The REAL Unemployment Numbers

Leo Hindery, Managing Partner of InterMedia Partners, produces a Summary of U.S. Real Unemployment each month after the Bureau of Labor Statistics (BLS) releases its monthly Household and Employer Surveys. This month the BLS touted the creation of 162,000 jobs. Not so fast, says Mr. Hindery (pictured at left).

Hindery’s summary makes three important adjustments: it identifies average weeks unemployed, job openings and the ‘shortfall’ in jobs needed to be at full employment.  With the adjustments made:

  • The number of real unemployed workers in all four categories of unemployment – BLS, part-time-of-necessity, marginally attached, and discouraged – increased by 30,000 to 29.78 million, versus 29.75 million in February.  This increase in real unemployed workers of 30,000 jobs contrasts sharply with the 162,000 (non-farm) job gain announced by the BLS.
  • The real unemployment rate is now 18.7 percent, compared to February’s real unemployment rate of 18.6 percent and to the much lower official BLS rate of 9.7 percent.
  • The number of real unemployed workers has increased by 13.0 million since the start of the Recession, whereas the nation should have been creating a net 3.8 million new jobs over the past 27 months in order to keep up with natural growth in the labor force of around 140,000 workers per month.
  • The economy needs to create 21.8 million new jobs in order to be fully employed in real terms (i.e., a real unemployment rate of 5 percent).

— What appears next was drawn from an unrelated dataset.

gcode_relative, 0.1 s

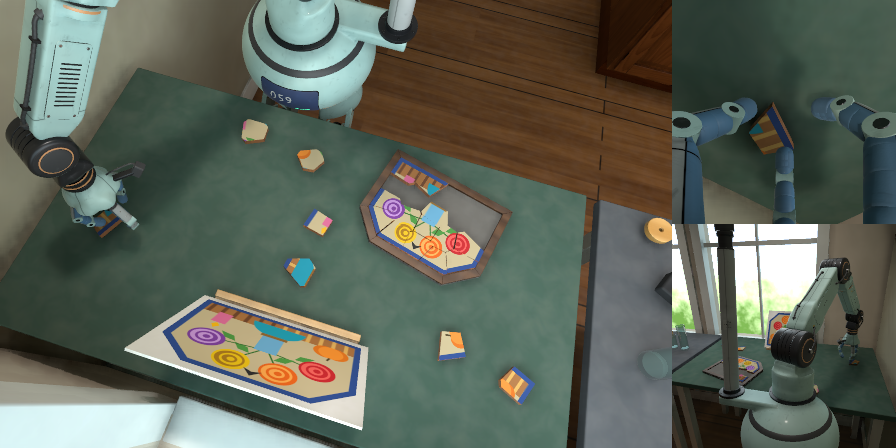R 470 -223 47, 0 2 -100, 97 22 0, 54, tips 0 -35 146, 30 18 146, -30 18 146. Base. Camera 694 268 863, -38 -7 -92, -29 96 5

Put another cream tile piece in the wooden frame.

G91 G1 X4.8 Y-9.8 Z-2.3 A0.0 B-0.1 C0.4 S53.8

Hindery notes that the average number of weeks unemployed is at least 31.2and thenumber of workers unemployed for a half year or longer is at least 10.0 million (i.e., BLS’s official figure of 6.5 million plus the 3.5 million discouraged workers). These two numbers considered together are a much better measure of the real employment condition than is either the more commonly used ‘initial jobless claims’ or ‘rolling four-week average of initial jobless claims.’